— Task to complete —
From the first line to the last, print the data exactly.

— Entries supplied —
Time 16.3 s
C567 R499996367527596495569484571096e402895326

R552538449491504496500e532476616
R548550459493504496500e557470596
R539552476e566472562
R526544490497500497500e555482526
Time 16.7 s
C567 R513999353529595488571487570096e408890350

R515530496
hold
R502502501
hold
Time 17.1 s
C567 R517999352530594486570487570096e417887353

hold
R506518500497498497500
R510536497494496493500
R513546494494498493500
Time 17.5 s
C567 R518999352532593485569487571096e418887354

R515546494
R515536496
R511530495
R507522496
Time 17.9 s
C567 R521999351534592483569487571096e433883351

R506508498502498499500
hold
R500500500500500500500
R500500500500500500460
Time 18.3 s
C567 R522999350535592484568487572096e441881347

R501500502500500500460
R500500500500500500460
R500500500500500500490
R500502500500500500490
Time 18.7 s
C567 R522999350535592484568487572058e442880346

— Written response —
Time 16.3 s
C567 R499996367527596495569484571096e402895326

R552538449491504496500e532476616
R548550459493504496500e557470596
R539552476e566472562
R526544490497500497500e555482526
Time 16.7 s
C567 R513999353529595488571487570096e408890350

R515530496
hold
R502502501
hold
Time 17.1 s
C567 R517999352530594486570487570096e417887353

hold
R506518500497498497500
R510536497494496493500
R513546494494498493500
Time 17.5 s
C567 R518999352532593485569487571096e418887354

R515546494
R515536496
R511530495
R507522496
Time 17.9 s
C567 R521999351534592483569487571096e433883351

R506508498502498499500
hold
R500500500500500500500
R500500500500500500460
Time 18.3 s
C567 R522999350535592484568487572096e441881347

R501500502500500500460
R500500500500500500460
R500500500500500500490
R500502500500500500490
Time 18.7 s
C567 R522999350535592484568487572058e442880346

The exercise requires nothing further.